HPE Aruba Networking 9240 gateways running AOS-10.4.0.1 or later versions failed to detect the SFP module after being upgraded. This was due to a software issue that caused the gateway to hang. Additionally, a hardware issue prevented the gateway from reading the SFP module after the gateway was restarted. The fix ensures that the gateway detects the SFP module after a power cycle.

AOS-246529

A few AP-515 access points running AOS-10.4.0.2or later versions dropped client traffic due to low memory. This issue occurred because the allocated buffer memory for the wired server leader request PAPI message was not freed when the PAPI message failed to send, which caused a memory leak.

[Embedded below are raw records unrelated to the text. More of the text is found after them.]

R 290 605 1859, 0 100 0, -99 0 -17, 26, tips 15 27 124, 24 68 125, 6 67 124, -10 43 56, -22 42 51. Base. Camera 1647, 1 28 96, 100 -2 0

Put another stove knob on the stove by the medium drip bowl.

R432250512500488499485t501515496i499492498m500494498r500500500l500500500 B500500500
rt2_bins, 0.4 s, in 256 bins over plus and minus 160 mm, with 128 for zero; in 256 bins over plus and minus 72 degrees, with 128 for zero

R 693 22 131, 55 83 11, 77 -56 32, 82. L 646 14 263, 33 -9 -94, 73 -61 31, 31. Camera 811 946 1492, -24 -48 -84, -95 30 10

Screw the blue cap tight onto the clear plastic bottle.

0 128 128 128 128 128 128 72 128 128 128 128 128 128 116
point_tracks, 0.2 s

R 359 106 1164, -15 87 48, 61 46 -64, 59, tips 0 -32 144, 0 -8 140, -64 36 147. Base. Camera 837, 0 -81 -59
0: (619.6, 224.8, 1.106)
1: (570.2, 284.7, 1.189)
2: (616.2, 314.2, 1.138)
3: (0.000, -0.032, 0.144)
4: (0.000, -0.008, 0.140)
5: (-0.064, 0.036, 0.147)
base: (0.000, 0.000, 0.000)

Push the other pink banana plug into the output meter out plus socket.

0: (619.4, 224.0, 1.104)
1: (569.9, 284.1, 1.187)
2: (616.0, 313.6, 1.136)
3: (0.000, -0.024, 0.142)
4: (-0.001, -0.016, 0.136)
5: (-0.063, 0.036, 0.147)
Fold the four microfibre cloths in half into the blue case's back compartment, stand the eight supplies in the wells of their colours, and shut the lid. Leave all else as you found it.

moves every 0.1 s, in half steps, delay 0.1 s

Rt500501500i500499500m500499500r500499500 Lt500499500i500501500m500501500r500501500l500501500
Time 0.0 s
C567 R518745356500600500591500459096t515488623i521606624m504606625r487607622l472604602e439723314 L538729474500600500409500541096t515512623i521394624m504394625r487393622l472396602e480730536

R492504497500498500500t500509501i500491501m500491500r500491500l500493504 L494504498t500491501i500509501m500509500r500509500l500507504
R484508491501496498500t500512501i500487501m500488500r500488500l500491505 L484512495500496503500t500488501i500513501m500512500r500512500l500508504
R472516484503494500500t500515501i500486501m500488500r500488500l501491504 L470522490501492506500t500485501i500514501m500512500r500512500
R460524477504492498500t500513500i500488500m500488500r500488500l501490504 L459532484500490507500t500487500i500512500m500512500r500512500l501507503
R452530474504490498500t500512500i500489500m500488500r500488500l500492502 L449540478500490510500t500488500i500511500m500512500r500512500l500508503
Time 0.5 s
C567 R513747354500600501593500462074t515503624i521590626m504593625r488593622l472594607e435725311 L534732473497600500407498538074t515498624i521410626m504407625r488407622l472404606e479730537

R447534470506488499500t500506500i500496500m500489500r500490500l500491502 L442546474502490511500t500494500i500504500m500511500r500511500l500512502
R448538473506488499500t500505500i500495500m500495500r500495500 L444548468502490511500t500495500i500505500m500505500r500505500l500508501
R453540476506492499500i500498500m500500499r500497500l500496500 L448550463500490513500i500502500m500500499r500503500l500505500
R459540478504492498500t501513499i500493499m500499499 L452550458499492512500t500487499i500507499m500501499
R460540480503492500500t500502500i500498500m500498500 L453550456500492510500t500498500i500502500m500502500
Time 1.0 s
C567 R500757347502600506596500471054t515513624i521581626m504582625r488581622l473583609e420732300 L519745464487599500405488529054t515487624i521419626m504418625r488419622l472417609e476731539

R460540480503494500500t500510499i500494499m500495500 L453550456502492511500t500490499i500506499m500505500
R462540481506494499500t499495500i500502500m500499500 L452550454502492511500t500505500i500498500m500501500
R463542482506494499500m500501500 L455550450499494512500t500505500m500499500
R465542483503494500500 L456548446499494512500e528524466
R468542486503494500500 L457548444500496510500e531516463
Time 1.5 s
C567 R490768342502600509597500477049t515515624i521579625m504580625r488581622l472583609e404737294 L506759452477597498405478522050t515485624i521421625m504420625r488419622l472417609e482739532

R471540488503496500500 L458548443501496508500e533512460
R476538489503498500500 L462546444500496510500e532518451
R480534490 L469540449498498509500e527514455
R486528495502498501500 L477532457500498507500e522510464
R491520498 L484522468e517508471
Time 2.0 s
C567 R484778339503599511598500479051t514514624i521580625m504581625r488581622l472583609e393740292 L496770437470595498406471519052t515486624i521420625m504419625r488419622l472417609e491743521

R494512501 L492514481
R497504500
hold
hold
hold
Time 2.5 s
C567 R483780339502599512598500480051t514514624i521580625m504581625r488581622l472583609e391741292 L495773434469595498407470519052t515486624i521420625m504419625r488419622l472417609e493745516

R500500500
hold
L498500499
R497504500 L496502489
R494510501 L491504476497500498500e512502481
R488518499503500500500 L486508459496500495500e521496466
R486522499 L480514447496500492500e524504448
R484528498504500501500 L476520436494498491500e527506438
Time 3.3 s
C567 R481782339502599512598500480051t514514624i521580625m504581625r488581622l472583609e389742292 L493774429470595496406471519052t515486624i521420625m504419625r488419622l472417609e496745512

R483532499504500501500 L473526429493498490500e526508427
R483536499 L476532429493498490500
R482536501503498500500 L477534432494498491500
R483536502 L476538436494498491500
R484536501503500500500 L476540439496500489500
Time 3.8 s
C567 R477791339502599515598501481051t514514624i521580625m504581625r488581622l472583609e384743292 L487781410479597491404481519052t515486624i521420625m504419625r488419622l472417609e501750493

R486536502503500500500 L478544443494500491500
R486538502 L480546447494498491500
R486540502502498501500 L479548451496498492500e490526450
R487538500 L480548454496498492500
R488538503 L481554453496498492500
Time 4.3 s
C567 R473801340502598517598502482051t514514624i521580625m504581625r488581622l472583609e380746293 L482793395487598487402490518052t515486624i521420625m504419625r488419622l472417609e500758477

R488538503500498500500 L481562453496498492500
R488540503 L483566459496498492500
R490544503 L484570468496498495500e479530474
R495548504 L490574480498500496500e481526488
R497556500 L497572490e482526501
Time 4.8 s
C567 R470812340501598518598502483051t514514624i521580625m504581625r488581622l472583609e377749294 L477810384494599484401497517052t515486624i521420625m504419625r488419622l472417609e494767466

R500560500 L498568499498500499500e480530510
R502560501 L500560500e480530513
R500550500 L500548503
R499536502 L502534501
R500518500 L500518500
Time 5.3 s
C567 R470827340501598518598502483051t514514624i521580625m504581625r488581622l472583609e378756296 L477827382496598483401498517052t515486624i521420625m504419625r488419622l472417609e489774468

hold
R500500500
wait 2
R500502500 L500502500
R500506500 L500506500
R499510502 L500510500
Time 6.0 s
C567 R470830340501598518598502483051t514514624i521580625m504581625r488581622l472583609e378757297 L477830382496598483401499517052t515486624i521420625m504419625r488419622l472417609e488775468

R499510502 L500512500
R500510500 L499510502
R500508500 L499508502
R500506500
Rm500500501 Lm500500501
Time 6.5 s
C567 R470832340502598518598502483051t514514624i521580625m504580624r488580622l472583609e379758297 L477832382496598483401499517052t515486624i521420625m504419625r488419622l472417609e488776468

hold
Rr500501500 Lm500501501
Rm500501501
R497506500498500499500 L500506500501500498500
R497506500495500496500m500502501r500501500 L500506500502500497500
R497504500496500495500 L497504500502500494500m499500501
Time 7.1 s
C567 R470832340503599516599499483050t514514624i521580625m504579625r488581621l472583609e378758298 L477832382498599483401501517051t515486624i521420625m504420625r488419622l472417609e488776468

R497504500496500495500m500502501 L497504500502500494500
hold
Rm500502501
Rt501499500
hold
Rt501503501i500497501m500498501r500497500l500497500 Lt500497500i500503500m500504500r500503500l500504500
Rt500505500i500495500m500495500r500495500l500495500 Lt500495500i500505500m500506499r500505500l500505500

The issue was resolved by adding a code to free the allocated buffer memory in case of a PAPI message send failure.

AOS-246625

When the client device was idle for more than 15 minutes, it got disconnected from the network and the user had to log in again. This issue was observed in SD-WAN topology with Branch Gateway and VPNC. The issue occurred because of a mismatch between the IPsec-map/route version with the version stored in the session entry.

The resolution handles the IPsec-map/route version mismatch correctly.

AOS-247346

Tunnel flap was observed between the gateway and AP after upgrading to AOS-10.4.0.2. When the tunnel in survived mode received the OTO config, the rapper side sent the rekey success event to the ATA. But the ATA did not apply the key from rapper side causing a heartbeat miss.

The fix ensures that the rapper key is applied to the key tunnel.

AOS-247389

Two APs generated the same identifier for their IoT radios. This could impact the functioning of applications like Meridian App, which relies on a unique IoT radio identifier. The fix ensures that the IoT radio identifier is unique for each AP.